Fund managers hit out at favouritism
matthew drummond, John Kehoe, Sally Patten
1 August 2013
The Australian Financial Review

Copyright 2013. Fairfax Media Management Pty Limited.
Two more fund managers have issued a warning on the practice of exclusive briefings, adding to concerns by industry doyen Peter Morgan that they can give institutional investors an unfair advantage.
Hugh Dive, head of listed securities at Philo Capital Advisers which has $4.2 billion in funds under management, said he had personally seen instances of fund managers pushing companies to reveal market-sensitive information. The problem was most apparent at meetings between large fund managers and small listed companies where management was less savvy and smaller slivers of information more useful in trading.

“As a current large-cap portfolio manager and having been both a small-cap portfolio manager and a sell-side analyst, there is a massive difference between the levels of information you can get out of a small-cap company and say Westpac,” he said. “Fund managers are able to throw their weight around much more with small-cap companies.”
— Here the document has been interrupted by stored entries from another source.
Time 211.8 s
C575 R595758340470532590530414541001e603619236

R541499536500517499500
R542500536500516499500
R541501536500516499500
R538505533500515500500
Glenn Woolley, a 29-year market veteran and managing director of Intrinsic Investment Management, which manages $800 million in Australian equities, said “mum and dad” shareholders and some professional investors were losing out a result of the favouritism.
“Selective briefings mean unequal access to information,” Mr Woolley said. “If you”re a shareholder, and some of your rival fund mangers are getting information that you”re not receiving, it”s unfair and contrary to the continuous disclosure regime.”
“We get annoyed when we discover as a shareholder that a broker is arranging an exclusive briefing with other shareholders and potential shareholders,” Mr Woolley said. “Why would you turn up to a luncheon or selective briefing unless you could learn some information that is material to the price of the company”s shares?”
But Greg Medcraft, chairman of the Australian Securities and Investments Commission, indicated he was not concerned at price-sensitive information being leaked. “If we hear that price-sensitive information is being given in other meetings, we may have more work to do. But that is not the position today,” he said.

Speaking in Brisbane, Mr Medcraft dismissed suggestions that analysts and large investors were given exclusive opportunities to assess online casino the quality of company managers through private meetings. He said individual investors could obtain similar information by attending annual shareholder meetings and reading annual reports.
On Wednesday evening, ASIC commissioner John Price said by and large markets in Australia were fair and efficient. But ASIC”s annual stakeholders” survey, to be released later this year, found some retail investors were concerned about information asymmetries and the leakage of price-sensitive information, he told a meeting of the Australasian Investor Relations Association. He did not respond to

Mr Morgan”s concerns that too much information was seeping out in one-on-one briefings with fund managers and that such meeting should be banned or at least a register kept of who is attending.
One small cap fund manager who did not want to be named said he thought meetings between fund managers and companies should be recorded so regulators could randomly audit what was said.
“This should be randomly audited – especially in light of selling before results or profit warnings. The cost of recording a meeting is negligible as most phones these days can cope with the task,” he said.